New Delhi, Jan 20 (UNI) The Supreme Court has stressed on the urgent need of improving health care facilities in government and charitable hospitals in view of the increasing commercialisation of medical treatment in private hospitals and nursing homes.

A Bench of Justices comprising B N Agarwal, P P Naolekar and R V Raveendran while holding a private doctor guilty of performing surgery without the consent of the patient has noted, '' Health care (like education) can thrive in the hands of charitable institutions. It also requires more serious attention from the state.

In a developing country like ours where millions of poor, downtrodden and illiterate cry out for health care, there is a desperate need for making health care easily accessible and affordable. Remarkable developments in the field of medicine might have revolutionised health care, but they can not be afforded by the common man.

Gone are the days when any patient could go to a neighbourhood general practioner or a family doctor and get affordable treatment at a very reasonable cost, with affection care and concerns. Their noble tribe is dwindling. Every doctor wants to be a specialist.

The proliferation of specialists and superspecialists have exhausted many a patients both financially and physically.'' The apex court has also expressed concern about the pitialble conditions in government hospitals and charitable institutions.

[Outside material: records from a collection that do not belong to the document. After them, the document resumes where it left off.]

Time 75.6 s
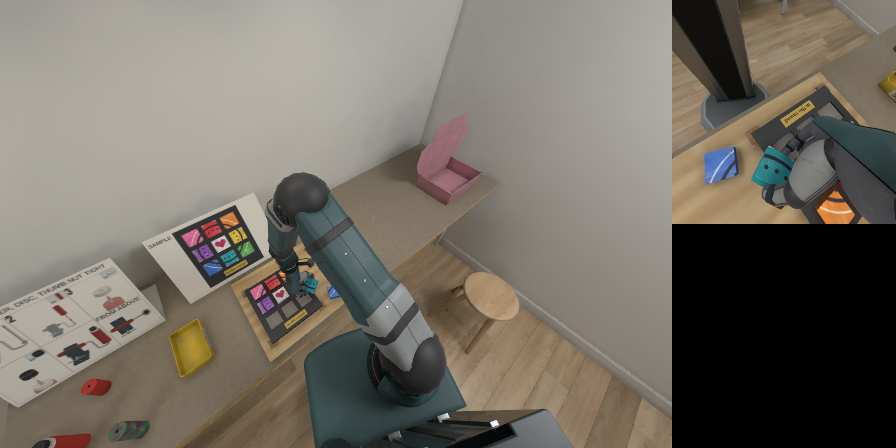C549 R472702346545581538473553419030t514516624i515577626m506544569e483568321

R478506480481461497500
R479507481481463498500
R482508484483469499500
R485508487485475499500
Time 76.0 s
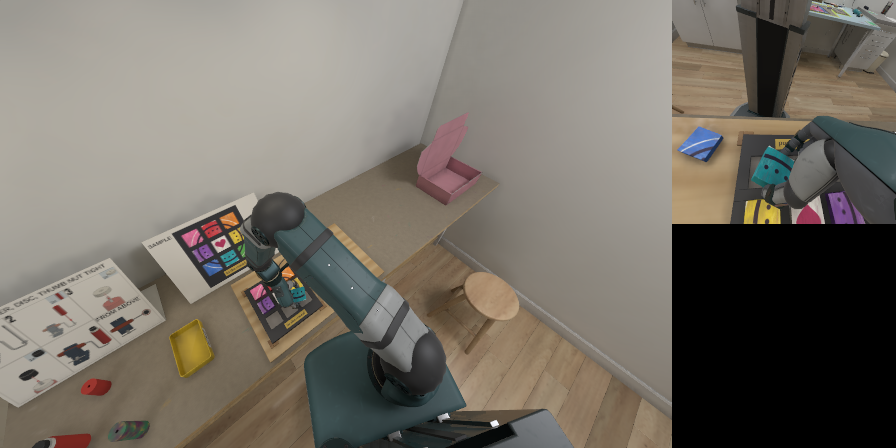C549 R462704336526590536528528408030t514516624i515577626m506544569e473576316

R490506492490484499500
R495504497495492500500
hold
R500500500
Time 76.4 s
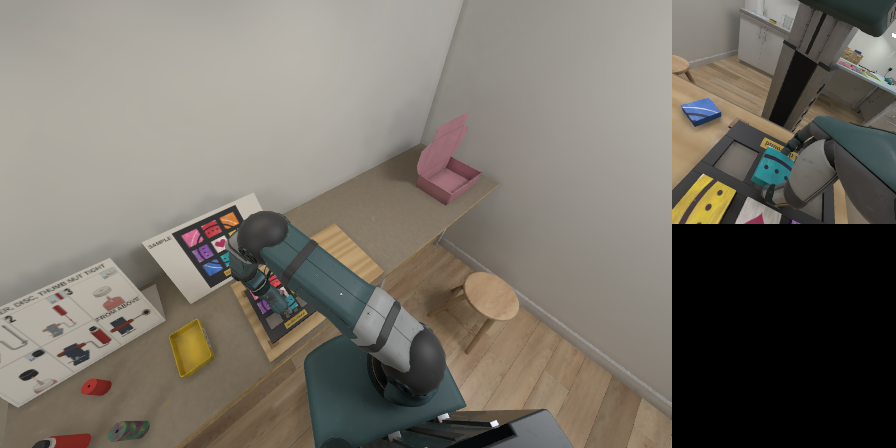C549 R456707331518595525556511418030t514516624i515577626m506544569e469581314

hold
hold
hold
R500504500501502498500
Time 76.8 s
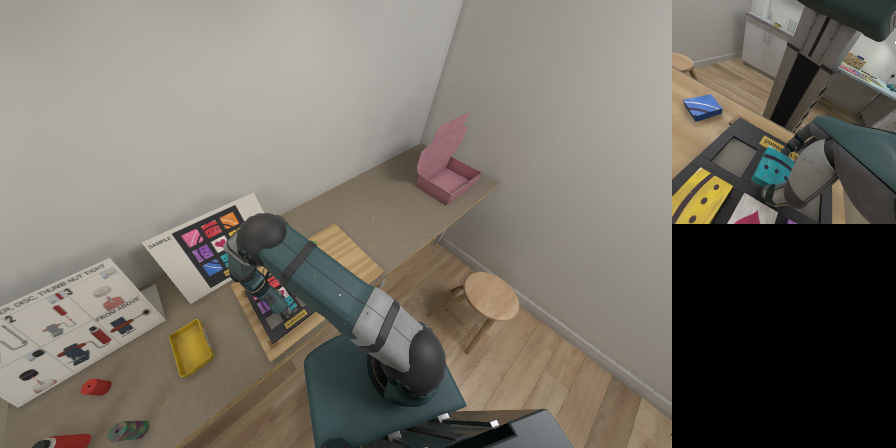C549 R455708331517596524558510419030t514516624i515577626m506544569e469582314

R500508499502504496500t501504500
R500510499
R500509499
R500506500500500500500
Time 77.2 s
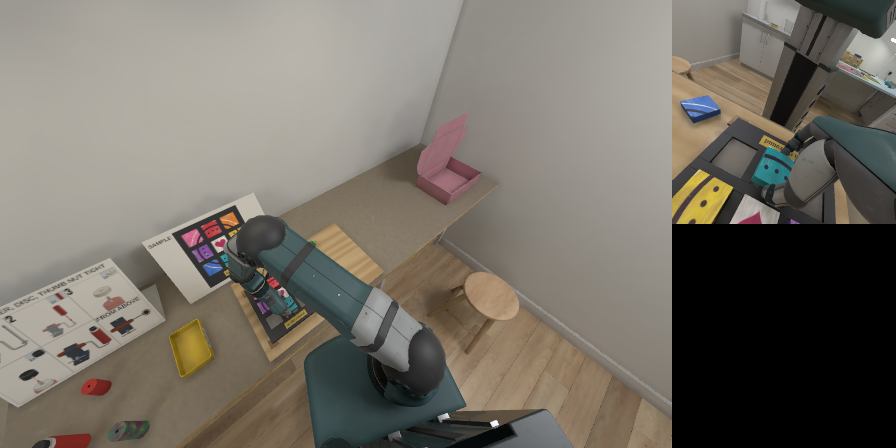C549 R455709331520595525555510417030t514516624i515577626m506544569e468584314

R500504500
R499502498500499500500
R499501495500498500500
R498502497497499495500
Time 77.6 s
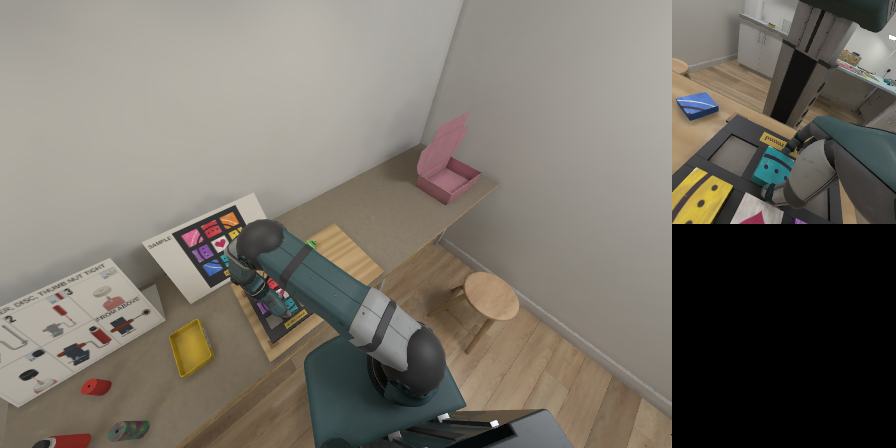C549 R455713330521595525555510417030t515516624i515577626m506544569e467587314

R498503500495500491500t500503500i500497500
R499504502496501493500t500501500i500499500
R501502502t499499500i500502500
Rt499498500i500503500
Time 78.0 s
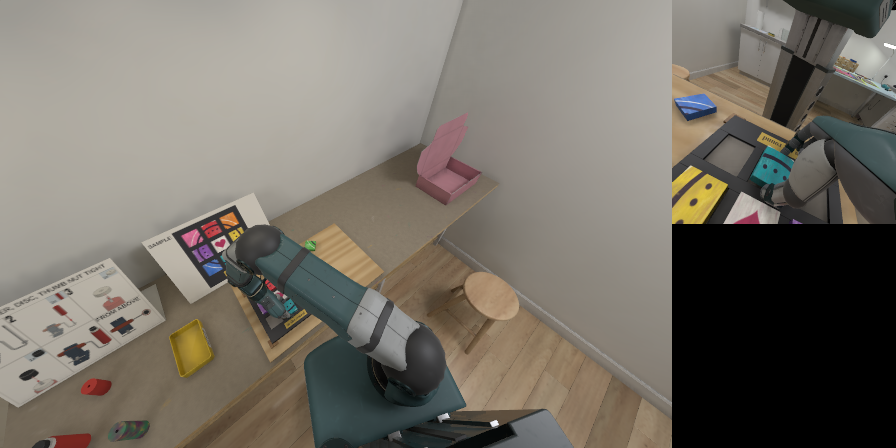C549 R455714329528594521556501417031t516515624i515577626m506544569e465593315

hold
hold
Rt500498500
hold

Justice Raveendran writing the 67 page judgement for the Bench also noted, '' In India majority of citizens requiring medical care and treatment fall below the poverty line. Most of them are illiterate or semi-illiterate. They can not comprehend medical terms, concepts and treatment procedures. They can not unerstand the functions of various organs or the effect of removal of such organs.

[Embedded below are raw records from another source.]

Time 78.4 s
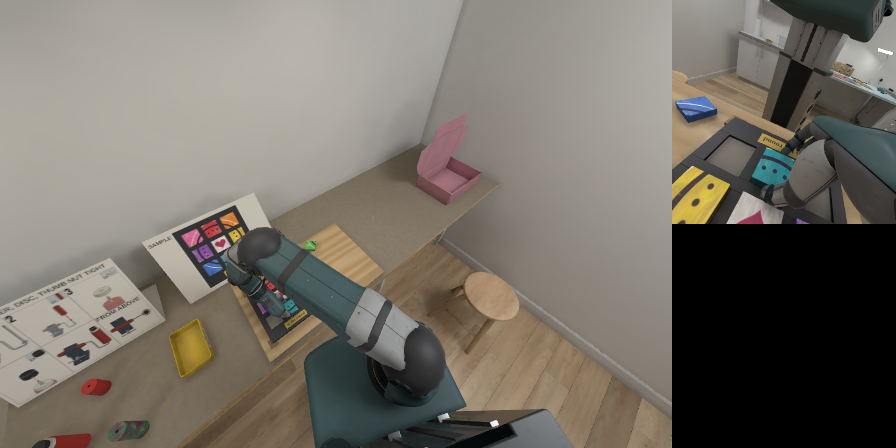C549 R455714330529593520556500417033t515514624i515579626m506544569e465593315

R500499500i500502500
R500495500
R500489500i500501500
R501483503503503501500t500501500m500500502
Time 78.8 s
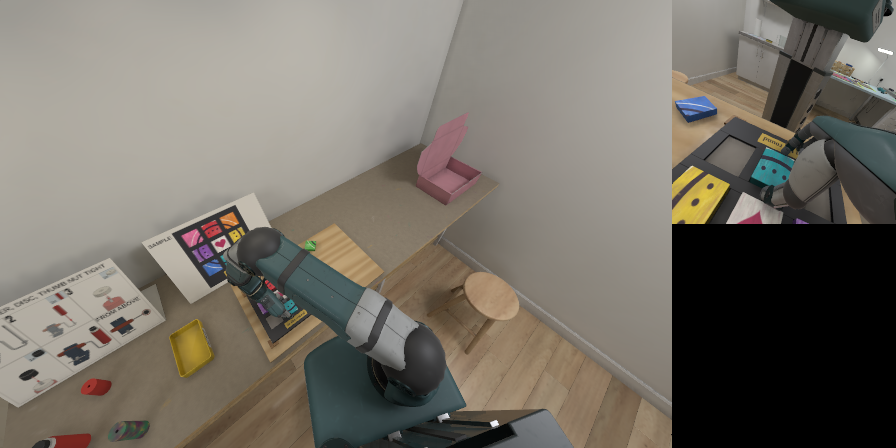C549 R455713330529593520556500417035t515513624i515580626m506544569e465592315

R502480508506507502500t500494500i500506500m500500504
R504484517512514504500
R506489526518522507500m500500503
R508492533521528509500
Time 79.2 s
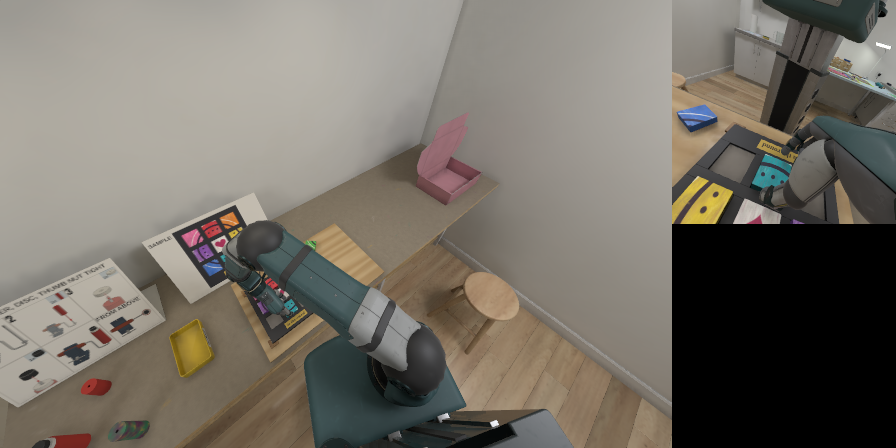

They do not have access to effective but costly diagnostic procedures.

Poor patients lying in corridors of hospitals after admission for want of bed waiting for days on the roadside for an admission or an examination is a common sight. The poor and the needy face a hostile medical environment-inadequacy in the number of hospitals and bed, non-availability of adequate treatment facilities, utter lack of qualitative treatment, corruption, cllousness and apathy.

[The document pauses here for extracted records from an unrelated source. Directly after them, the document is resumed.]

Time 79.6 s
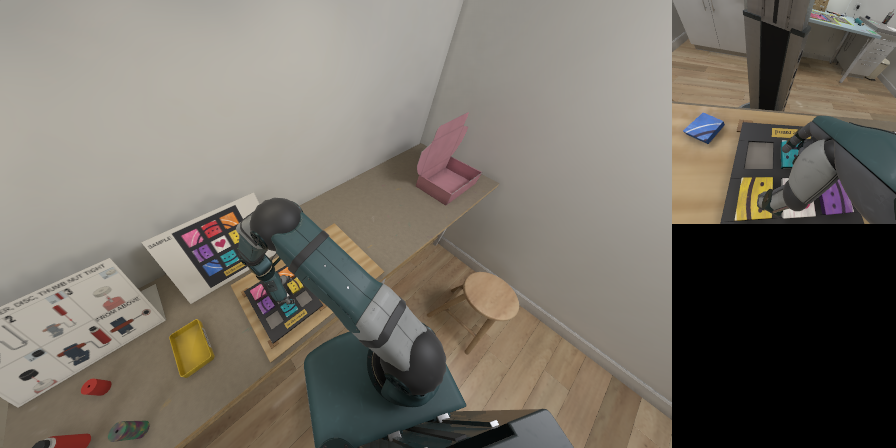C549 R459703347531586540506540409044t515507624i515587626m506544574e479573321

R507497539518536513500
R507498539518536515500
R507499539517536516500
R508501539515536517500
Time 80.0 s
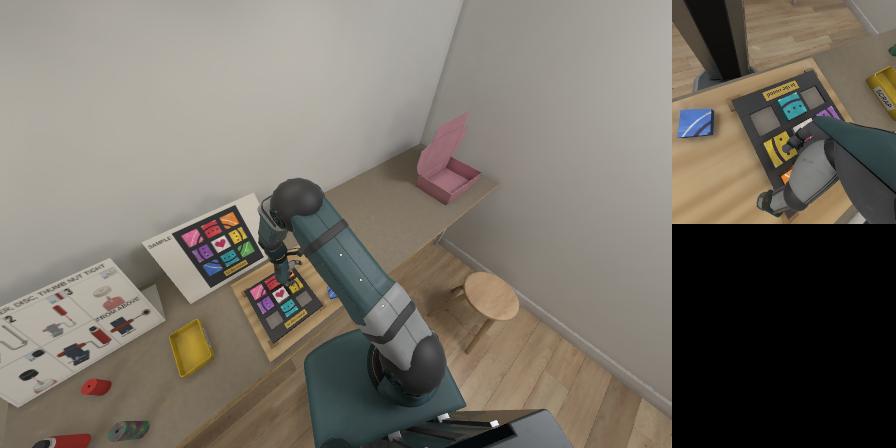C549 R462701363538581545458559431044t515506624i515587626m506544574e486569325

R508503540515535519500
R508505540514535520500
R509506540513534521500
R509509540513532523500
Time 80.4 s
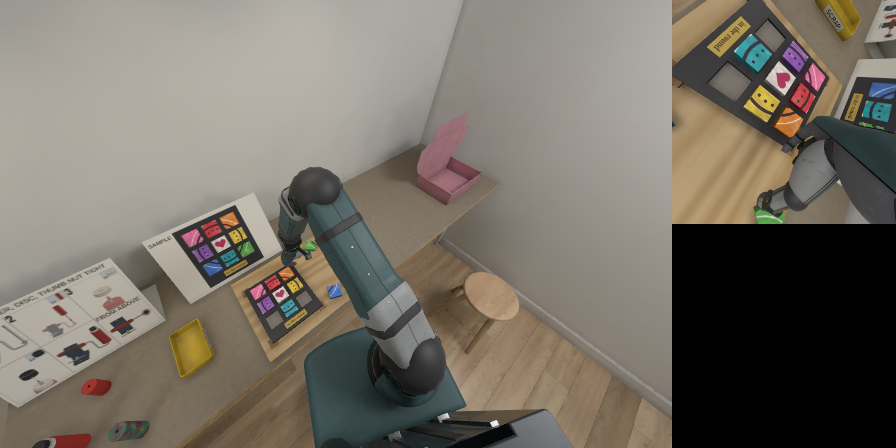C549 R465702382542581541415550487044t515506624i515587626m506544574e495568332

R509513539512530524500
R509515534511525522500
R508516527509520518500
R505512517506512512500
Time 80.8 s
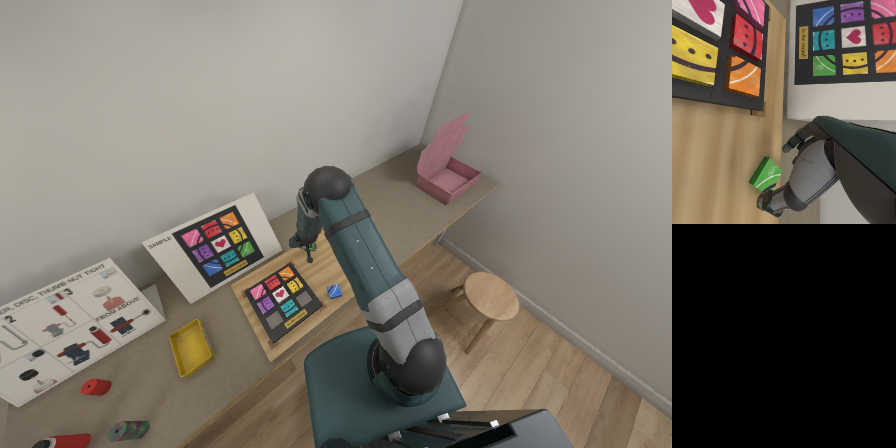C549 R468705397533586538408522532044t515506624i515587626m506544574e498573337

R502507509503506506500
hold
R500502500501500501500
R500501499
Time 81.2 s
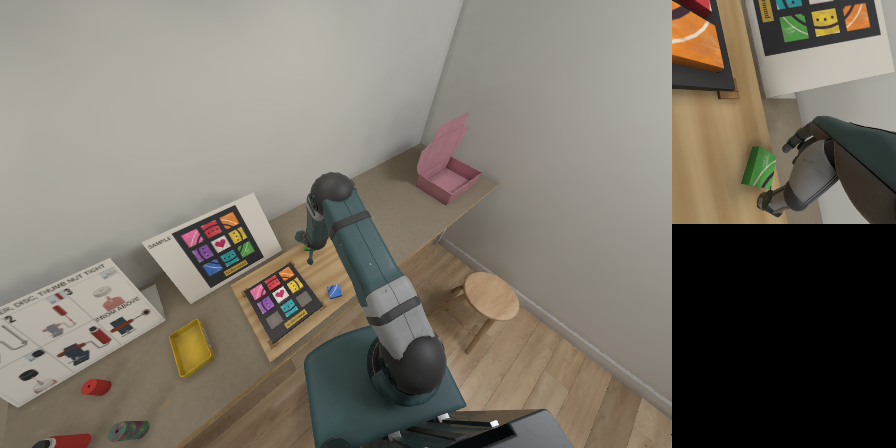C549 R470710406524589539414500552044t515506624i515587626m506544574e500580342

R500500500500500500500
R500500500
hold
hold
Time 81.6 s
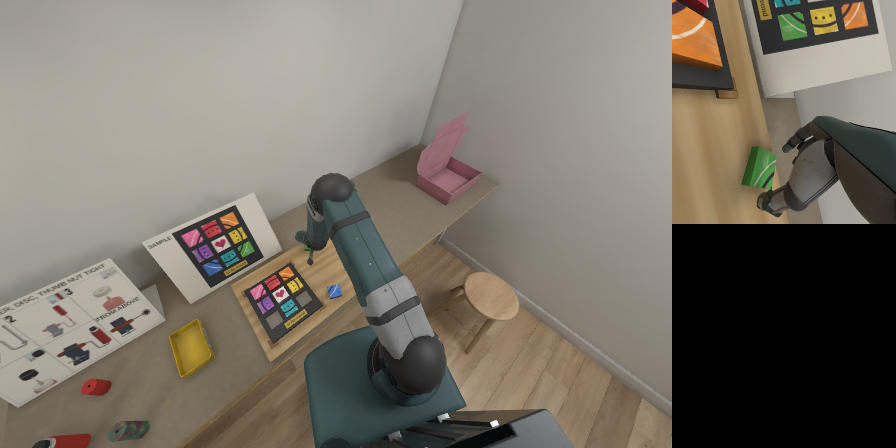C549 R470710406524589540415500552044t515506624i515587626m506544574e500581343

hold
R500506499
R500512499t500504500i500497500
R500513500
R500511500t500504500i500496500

Many poor patients with serious ailments (e.g. heart patients and cancer patients) have to wait for months for their turn even for diagnosis and due to limited treatment facilites, many die even before their turn comes for treatment.'' The Supreme Court has also expressed concerns over the attitude of doctors specially in private hospitals who instead of providing immediate relief from pain and suffering by prompt treatment at reasonable cost, treat the patients as income provider public customers who can be exploited by prolonged or radical diagnostic and treatment procedures and such doctors bring bad name to the entire profession.

The apex court in the present case directed the erring doctor Prabha Manachanda to pay a compensation of Rs 25,000 with interest to the patient Samira Kohli whose uterus and ovaries and fallopian tubes were removed by the doctors in May 1995. The apex court on anuary 16 also directed not to charge any professional fee from the patient and refund the same with interest if the fee has already been taken and also directed the doctor to pay a cost of Rs 5000 to the patient and also held that everyone has absolute right and control over his or her body and can not be subjected to any surgery or treatment without prior consent in writing.